En realidad, deberíamos centrarnos en cual es el balance neto de las externalidades turísticas y podría resultar que para algunas personas los efectos positivos superan a los negativos mientras que para otras ocurriría lo contrario. En cualquier caso, se debería buscar el punto óptimo de actividad internalizando los costes de la actividad mediante algún instrumento de mercado. Al igual que en la actualidad hemos generalizado el pago de derechos de emisión en múltiples actividades productivas se debería generar algún instrumento económico que gravara la actividad turística para que se autorregulara y alcanzará un nivel óptimo sin generar asignaciones automáticas de actividad imperecederas. Debería existir un nivel máximo de actividad turística sin que se cerrara el mercado para nuevos entrantes y donde se compensara a los que padecen las externalidades negativas.

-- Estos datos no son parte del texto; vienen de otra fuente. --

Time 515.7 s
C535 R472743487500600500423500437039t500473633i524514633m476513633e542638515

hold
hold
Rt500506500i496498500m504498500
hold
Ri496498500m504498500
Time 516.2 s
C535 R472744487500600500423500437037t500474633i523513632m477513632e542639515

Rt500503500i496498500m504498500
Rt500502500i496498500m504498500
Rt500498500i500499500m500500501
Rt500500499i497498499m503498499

Detrás de este argumento está la idea de que la tecnología y la innovación deben tener abierta la puerta al negocio turístico. Si congelamos el numero de plazas y asignamos sus derechos a los actuales propietarios cerraremos el mercado a la innovación y la mejora continua. Si algo aprendimos de Malthus y de los autores clásicos del siglo XIX que defendían la llegada del estado estacionario y la necesidad de decrecimiento es que estaban equivocados por que no tenían en cuenta el poder de la innovación y la tecnología. Lo que hoy consideramos como un número excesivo dentro de unos años puede ser mas que asumible o aconsejable gracias a los avances tecnológicos y sociales.

En unos pocos kilómetros cuadrados, Florida recibe anualmente más turistas que las Balears sin problemas de capacidad de carga. Mientras que los parques temáticos de Orlando mueven más de 74 millones de turistas anuales, un país más grande que España, en concreto Kenia, consideraba haber alcanzado su capacidad máxima con un millón de visitantes. No es los mismo vender parques temáticos que safaris, los leones salvajes no pueden satisfacer a tantos turistas como Mickey Mouse, Blancanieves y sus amigos. La mezcla de tipos de turistas y atracciones puede cambiar la capacidad de carga de forma sorprendente y no hay peor cosa que quedarse corto o equivocarse.

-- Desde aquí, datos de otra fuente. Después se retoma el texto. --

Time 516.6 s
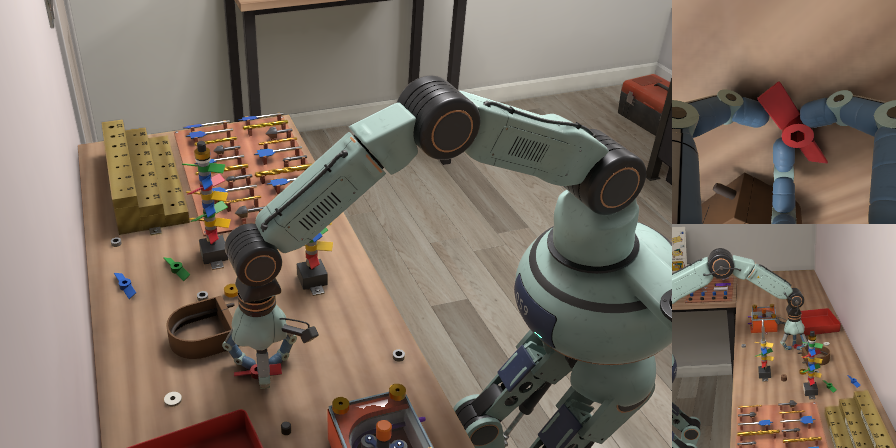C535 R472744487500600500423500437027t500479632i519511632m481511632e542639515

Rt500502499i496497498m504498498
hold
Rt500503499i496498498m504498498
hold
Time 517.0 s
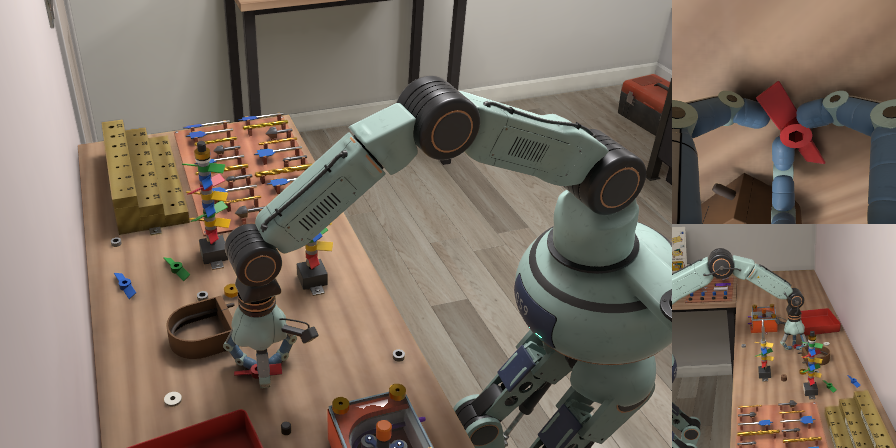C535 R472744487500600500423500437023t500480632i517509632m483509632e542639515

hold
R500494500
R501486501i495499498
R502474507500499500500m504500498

Y aquí entra el segundo concepto de moda; la productividad. Cuando medimos la productividad hacemos una división entre Valor Añadido Bruto (VAB) generado y el número de trabajadores utilizados. El VAB unido a los impuestos indirectos netos sobre el producto (IVA, tasas, etc.) dan lugar al PIB que cuando se divide por el número de habitantes se obtiene la renta per cápita. Recientemente en un articulo se explicaba como un bolso de una reconocida firma de lujo que se vendía por miles de euros en realidad costaba producirlo apenas unos setenta euros. Lo que no tenía en cuenta el artículo es que la firma italiana había gastado una fortuna en el diseño, publicidad, promoción y comercialización de dicho producto. Había que pagar a reconocidos diseñadores, estrellas del cine, periodistas, publicistas, etc. El precio final es el valor añadido de todos los que trabajan para que el producto final se venda a miles de euros.

En el turismo pasa igual si un destino tras muchos años de trabajo está de moda y vende sus habitaciones a cientos de euros diarios genera mucho valor añadido (VAB) y permite aumentar la renta per cápita de sus habitantes frente a otros sitios. Pero si deja de promocionar o bien decide autogenerar una campaña de odio y desprestigio que afecte a su demanda y precio, el mismo producto con las mismas horas de trabajo y esfuerzo valdrá menos, generará menor VAB y por tanto una menor renta per cápita. Habremos reducida la productividad de nuestro trabajo de una forma un tanto obscena. Cuidado con la forma en que tratamos la masificación cara el exterior porque puede acabar afectando al Valor añadido del producto, a la productividad del trabajo, a la renta per cápita y, en definitiva, al bienestar de los ciudadanos.